Many journalists have spoken, too, of Erdogan’s “worrying track record on rights” since the attempted military coup against him in July 2016. Journalists have been jailed, the army reformed from top to bottom, and more than 100,000 government employees fired. This may be quite excessive. But most news coverage misses the point: When a country’s armed forces try to overthrow its democratically elected leaders, a responsible politician might believe he has higher priorities than, say, building day-care centers.
Nothing was ever the same after the coup. Some people surely find it a worse country to live in. But when Erdogan’s enemies speak of “one-man rule,” what they are most often referring to is the reform of the constitution, passed by referendum last year. It does make the executive more powerful, primarily by replacing a parliamentary system like Britain’s or Germany’s with a presidential system like that of France or the United States.
There are rich constitutional arguments, many of them by American Anglophiles and English Americanists, over which system is better. James Madison, Lord Bryce, Woodrow Wilson, Lani Guinier—such scholars have sought the right balance between giving a voice to dissent and providing for what Alexander Hamilton called “energy in the executive.” European journalists covering Turkey appear to consider the matter settled. For them, the difference between presidents and tyrants is an unimportant one. As the Financial Times puts it:
Heaven forfend! This is the American system. Whether one favors such powers for the Turkish head of state or not, they were secured by a democratic vote, and any victor in the last election would have enjoyed them.
One journalist noted: “The amended laws do leave a small space for checks and balances, making control of the 600-seat parliament crucial.” But if taking parliament is crucial, then there would seem to be a large space for such checks. And Erdogan lost ground in this new parliament, which he controls only through a coalition with the nationalist MHP party.
Germans have been particularly anguished over the Turkish result. With its population of 1.5 million Turkish citizens, Germany is an important Turkish electoral district. And German Turks, with their years of exposure to Western liberalism, turn out to be considerably more pro-Erdogan than their cousins back home: Whereas 53 percent went for Erdogan in Turkey, 65 percent did in Germany. The leading German tabloid, Bild, asked Turkish residents why they liked Erdogan so much. “He doesn’t let himself get pushed around,” one said. “Not by the USA, not by Chancellor Merkel.” And for many, especially the self-described “headscarf people,” the most important thing is that Erdogan is a pious Muslim.

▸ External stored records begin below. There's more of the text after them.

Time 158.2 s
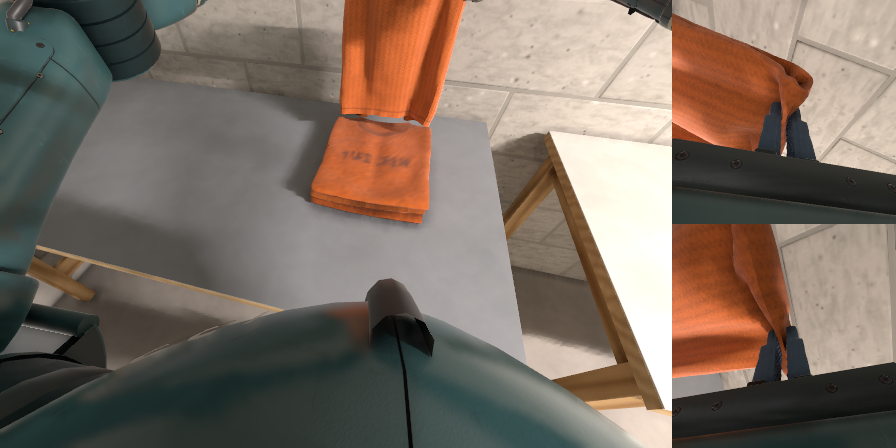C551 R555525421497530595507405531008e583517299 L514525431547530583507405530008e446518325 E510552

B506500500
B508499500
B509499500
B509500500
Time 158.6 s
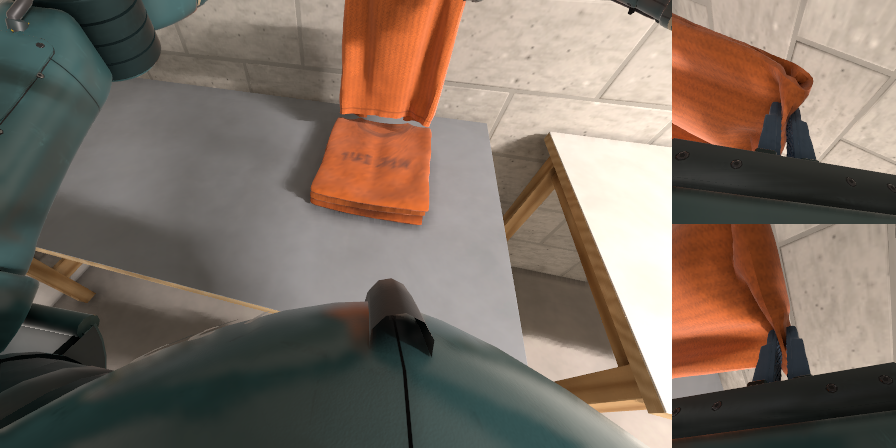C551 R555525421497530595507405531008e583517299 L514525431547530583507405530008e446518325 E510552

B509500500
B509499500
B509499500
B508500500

From a western perspective, Turkey has a culture problem: It is increasingly Islamist and theocratic. It has an economy problem: It is dependent on fickle foreign investment. But it does not have a democracy problem. In fact, in setting their own path, its people are less impeded by unaccountable elites than many Western peoples are.

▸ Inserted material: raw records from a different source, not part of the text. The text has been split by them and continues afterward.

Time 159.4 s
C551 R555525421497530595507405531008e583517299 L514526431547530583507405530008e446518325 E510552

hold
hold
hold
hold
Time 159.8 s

Turkey has a problem with democracy only to the extent that the word democracy has been altered to mean something like “the stuff respectable journalists and board members in New York and Berlin approve of.” C. S. Lewis, in a great 1944 essay, used democrat as the prime example of that class of “words which were once insulting and are now complimentary.” Like villain and gentleman, the word has become a crude value judgment. “The truth,” Lewis wrote, “is that words originally descriptive tend to become terms either of mere praise or of mere blame. The vocabulary of flattery and insult is continually enlarged at the expense of the vocabulary of definition. As old horses go to the knacker’s yard, or old ships to the breakers, so words in their last decay go to swell the enormous list of synonyms for good and bad.”